蒸汽机被看作近代社会开始的标志,或许也可以把计算机看作当代社会开始的一个标志。计算机正在成为一件视而不见的事物,比如我们不会把手机当作计算机,但它确实也是计算机,或许有人会说,手机是通讯工具,但就会有人给你解释,“网络交换机”就是相互联接的计算机,手机不过是一个终端。
当手机升级为智能手机后,问题也进了一层,手机是人工智能吗?或者稍专业一点,计算机是人工智能吗?这些看似简单的提问总是让人摸不着头脑,在硬的技术解释与软的常识的哲学性之间,人们往往没有共同的语言。
本文首先弄清楚这些似乎简单的问题为什么这么难,在这个基础上才可能去理解“算法”、“人工智能”等概念的性质和本质。
按照丘奇-图灵论题,“计算机是人工智能吗?”这个问题与下例问题等价:
算法是人工智能吗?
图灵机是人工智能吗?
我们可以作“是”和“不是”的情况分别进行考虑:
计算机是人工智能吗?
如果回答“是”,就无法回答下一个必然问题:为什么会有与计算机不同的“人工智能”的广泛观念和事实 ?
如果机器回答“不是”,那末这个不同于计算机的人工智能又是什么?
这种提问和回答都要求对计算机和人工智能进行基本性质的比较和判别,这不是简单分类的问题,在商店、家中可以随习惯而定,但在生产、研究的前沿技术领域和战略决策的认知观念上,要求对问题的进行本质性的判断,这些问题的提出和回答牵涉到算法、计算机、图灵机、丘奇-图灵论题、“判定问题”、“图灵检验”等基本理论,实际上要求把可计算性理论,不确定性理论和人工智能统一在一个更大的平台上进行考察、研究,这种关于问题本质的研究是科学理论和哲学上的最困难问题。
比如著名的希尔伯特第十问题,图灵以“图灵机”的构造过程完满回答了,这个问题的提出和解决就是计算机时代进步的深层动力,现在,对计算机与人工智能的基本性质和关系的判断同样会有深刻的影响,在这种高度上理解,“图灵检验”就具有希尔伯特-图灵机的“判定问题”类似的意义和价值,本文以智能哲学的角度提出和分析这些问题。
计算工具是人类所有工具中最特别的一种,最古老又最新潮,它的物理工具性与抽象形式紧密缠绕,以前只有一个直觉的观念:计算是机械步骤,现在又有一个丘奇-图灵论题:计算机是“算法”。
当你儿时数手指头的时候,你就是在用算法了,虽然今天我们以电子计算机代替了手指头,算法的性质并未变,而且,我们却仍然难以回答“什么是算法?”这样的问题。

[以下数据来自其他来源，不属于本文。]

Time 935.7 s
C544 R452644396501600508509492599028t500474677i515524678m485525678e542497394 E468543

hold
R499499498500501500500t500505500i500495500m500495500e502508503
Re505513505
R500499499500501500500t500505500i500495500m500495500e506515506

人们认为数学家和科学家都是最聪明的人,更何况是伟大的数学家和科学家,他们之中对这个问题最聪明的回答就是那个丘奇-图灵论题,这似乎有些“皇帝的新衣”的感觉,我们都只看到计算机,我们不知道什么是算法,当你数手指头时,是在用算法,但手指头不是算法,现在我们可以说,软件是算法,但与机器何干?

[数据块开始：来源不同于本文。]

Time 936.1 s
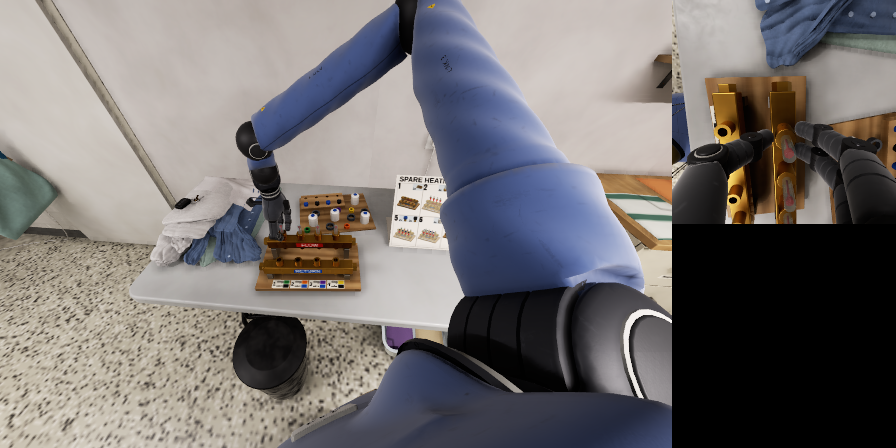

因此面对“人工智能”时,我们只是同样在问,机器中的“智能”与人脑袋中的智能都是算法吗?这些问题的一个关键性质“算法和人工智能究竟是基于语法的还是基于语义的?”就是哲学、逻辑学、语言学、计算机和人工智能等不同领域中的共同的基本问题,这个问题最令人困惑在于物理形式与抽象形式相互紧密缠绕,层层交织。丘奇—图灵论题脱离不了这种直觉性质:我们知道皇帝穿了龙袍,但是我们看不见。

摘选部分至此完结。